AIBAT: AI Behavior Analysis Tool for Teacher-Driven Contextual Evaluation of Language Models in Education

Artificial Intelligence in Education (2025, Conference Paper)*

Authors: Shamya Karumbaiah, Yaxuan Yin, Aayush Bharadwaj

*Won Best Paper Award at the International Conference on Artificial Intelligence in Education

Abstract: With the increasing reliance of AIED on opaque, black-box scaffolds such as large language models to support student learning, there is a growing concern about their limitations when used in diverse pedagogical contexts. This opacity often undermines educators’ trust and shapes their perceptions, contributing to resistance toward the adoption of AI scaffolds in schools.
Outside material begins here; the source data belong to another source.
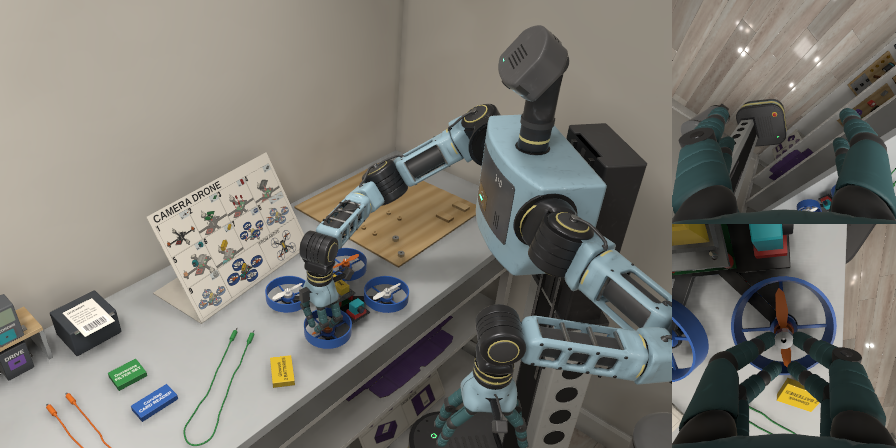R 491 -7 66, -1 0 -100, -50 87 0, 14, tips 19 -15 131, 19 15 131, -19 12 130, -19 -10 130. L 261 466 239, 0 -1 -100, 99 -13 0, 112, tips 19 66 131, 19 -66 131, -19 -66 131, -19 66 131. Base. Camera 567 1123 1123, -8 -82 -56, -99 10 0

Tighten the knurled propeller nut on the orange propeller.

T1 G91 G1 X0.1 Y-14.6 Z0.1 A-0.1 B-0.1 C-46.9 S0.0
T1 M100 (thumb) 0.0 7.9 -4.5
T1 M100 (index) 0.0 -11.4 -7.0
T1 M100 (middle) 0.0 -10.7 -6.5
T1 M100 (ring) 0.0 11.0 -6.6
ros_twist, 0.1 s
To address these challenges, we developed AIBAT, a workflow and system designed to support educators in auditing and critically evaluating the potential benefits and harms of AI systems within their specific pedagogical contexts (e.g., subject matter, grade level, English proficiency). With AIBAT, teachers can specify expected behaviors—i.e., what they anticipate the AI scaffold should do—and test the system against those expectations. We conducted an exploratory user study with 14 teachers to examine how AIBAT facilitates the identification and sensemaking of AI-related risks, while enabling educators to use evidence to calibrate their trust in AI scaffolds. Our findings reveal that teachers valued the ability to engage with AI decisions rather than passively accepting them, describing the process as a “conversation” that enhanced transparency, trust, and a sense of control. We identify key opportunities to foster meaningful user engagement in AI auditing processes and discuss broader implications for promoting responsible and effective teacher participation in the evaluation and deployment of AI systems in educational settings.